The key is to understand the objectives, which are multiple: to protect the company from legal breaches directly related to contracting with the third party (e.g. international sanctions); to prevent the “use” of the company or its employees by the third party (e.g. conflicts of interest, hospitality, money laundering), or conversely, of the third party by the company or its employees (e.g. corruption cases); to ensure that the company will not be tainted in its (more or less direct) relationship with the third party by any cause affecting or for which the latter is responsible (e.g. contingencies during the life of the contract or reputational impacts), or even as a consequence of the integration of the third party with the company through a merger operation, acquisition of control, etc. (M&A compliance).

The challenge is not an easy one, and presents no small number of legal difficulties.

Due diligence

The world of third party management is, to a large extent, the world of due diligence, which admits different layers depending on the risk faced: generalised “screening” through databases, or more exhaustive analyses in cases of qualified risk by type of transaction. Here the greatest difficulty always lies in managing the “hit”, which must be adapted to the circumstances of the third party and the transaction.

Other protections

The “analysis” of the third party can and should be complemented by a system of responsible declarations (contractual clauses, certifications, etc.) guaranteeing the contractual indemnity of the company when it is merely the passive subject of a breach by the third party. 

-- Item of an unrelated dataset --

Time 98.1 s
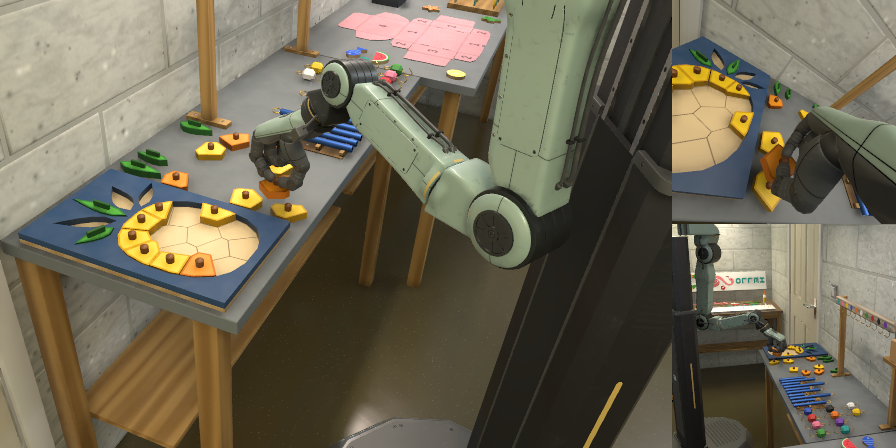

This can in turn be completed through an environment of enhanced internal controls, increasingly embedded in the Compliance function: instruments for analysis and management of hospitality (active and passive), conflicts of interest, additional validations at the time of payment (“intervention” functions), etc.

The necessary company commitment

Finally, the hackneyed message that “Compliance is everyone” is also applicable to this cause. For the system of controls in which the management of third parties is materialised to be fully effective, it must be known throughout the organisation. This is the only way to activate the deployment of those controls; circumstantially, in a detective manner (we are experiencing the rise of “internal information systems” or whistleblowing channels); but structurally, in a preventive manner, as preventive is, by definition, the nature of most controls. In this respect, the automation of flows and processes is particularly relevant, which in turn involves other areas of the company (e.g. procurement) that are key to achieving the objectives.

In recent years, Telefónica has made considerable efforts to make our “third party management” system a reality that, despite its complexity and sophistication, works fully and efficiently. And, more importantly, we are committed to continuing to improve this system, for the benefit of the company we serve and, let’s say it unashamedly, the society of which we are a part.